Christmas carols are out of control. There’s a radio station dedicated to playing nothing but Christmas music in every possible genre: Country Christmas, Reggae, Classical Christmas, Dyslexic Middle Earth Nomadic Goat Herder Christmas on Antique Native Instruments. But what exactly are we listening to? I thought I’d take a look.
“I Saw Mommy Kissing Santa Claus” is a song by a vulnerable child traumatized by witnessing the perceived infidelity of his mother as she goes full lip-lock on Santa Claus, an identified stranger. As the song goes on, the child promises to rat out his lying, cheating mother to his dad. I’m not sure what the expected outcomes are from that nor do I want to venture a guess.

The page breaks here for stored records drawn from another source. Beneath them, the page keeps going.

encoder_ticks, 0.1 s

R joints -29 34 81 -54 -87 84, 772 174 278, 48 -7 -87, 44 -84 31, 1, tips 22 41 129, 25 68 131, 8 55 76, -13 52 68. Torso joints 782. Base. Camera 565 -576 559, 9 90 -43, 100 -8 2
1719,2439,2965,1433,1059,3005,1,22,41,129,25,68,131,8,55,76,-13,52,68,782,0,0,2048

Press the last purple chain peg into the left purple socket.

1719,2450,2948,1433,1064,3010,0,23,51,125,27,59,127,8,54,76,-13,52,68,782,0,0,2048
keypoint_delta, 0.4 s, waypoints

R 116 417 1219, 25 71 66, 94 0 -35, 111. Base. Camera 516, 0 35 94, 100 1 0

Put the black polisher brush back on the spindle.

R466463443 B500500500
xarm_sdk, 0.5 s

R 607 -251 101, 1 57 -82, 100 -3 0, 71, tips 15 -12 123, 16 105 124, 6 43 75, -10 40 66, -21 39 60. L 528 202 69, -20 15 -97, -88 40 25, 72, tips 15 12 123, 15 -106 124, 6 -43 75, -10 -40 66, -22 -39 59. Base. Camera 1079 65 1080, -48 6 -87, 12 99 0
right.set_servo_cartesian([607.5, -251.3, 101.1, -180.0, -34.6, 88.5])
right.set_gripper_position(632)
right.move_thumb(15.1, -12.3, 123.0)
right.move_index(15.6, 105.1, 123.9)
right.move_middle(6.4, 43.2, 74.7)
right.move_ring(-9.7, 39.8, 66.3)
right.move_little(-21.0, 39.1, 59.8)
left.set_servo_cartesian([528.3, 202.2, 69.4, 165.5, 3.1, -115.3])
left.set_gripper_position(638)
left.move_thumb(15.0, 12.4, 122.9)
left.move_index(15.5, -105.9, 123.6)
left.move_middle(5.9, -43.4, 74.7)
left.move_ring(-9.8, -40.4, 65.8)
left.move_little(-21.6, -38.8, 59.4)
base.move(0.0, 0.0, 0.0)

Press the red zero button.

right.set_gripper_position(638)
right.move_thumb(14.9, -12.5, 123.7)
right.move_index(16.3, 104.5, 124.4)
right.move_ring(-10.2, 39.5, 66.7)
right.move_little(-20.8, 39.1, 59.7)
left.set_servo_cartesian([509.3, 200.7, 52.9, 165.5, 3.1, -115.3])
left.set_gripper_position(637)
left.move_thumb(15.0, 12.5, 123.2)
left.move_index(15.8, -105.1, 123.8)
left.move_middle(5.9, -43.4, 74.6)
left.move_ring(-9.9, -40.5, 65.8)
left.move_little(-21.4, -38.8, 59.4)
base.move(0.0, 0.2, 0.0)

“Grandma Got Run Over By a Reindeer” is only on the radio so Jerry Springer has something to sing along with, too. I’m not sure the demise of the family matriarch is reason to slap down an upbeat tune, and the fact that the poor thing died as the result of a hit-and-run accident sounds more like a prosecutable crime than a toe-tapping carol.
“Santa Baby” is the Entitlement Movement’s theme song. How good do you exactly have to be to get a fur coat, platinum mine, cash, jewelry, and a 1954 Cadillac 62 Series Convertible in light blue? Personally, if I get the bonus pair of crew socks when you buy package of six it’s because I exceeded expected goodness levels for that year.
“Santa Claus is Coming to Town” threatens children to “watch out!” and “not pout!” because St. Nick sees you when you’re sleeping, when you’re awake, probably in the shower, forget using the bathroom with any privacy. That’s not Santa Claus, that’s Alexa. But they’re probably in cahoots. Either way, Santa Claus is overstepping some boundaries.
“The Little Drummer Boy” is just ridiculous because no mother, not even the mother of the Christ, is going to allow some strange boy to bang on a drum if she’s just gotten her baby to sleep. Are you kidding? The sheep are forbidden to so much as bleat or breath! Drum? Pffft. Right.
Finally, it’s “Auld Lang Syne “ not “Old Ang Sign.” Let’s face it, no one knows the words past “May old acquaintance be forgot.” And let’s hum the rest.
So on that note, “Have Yourself a Merry Little Christmas.”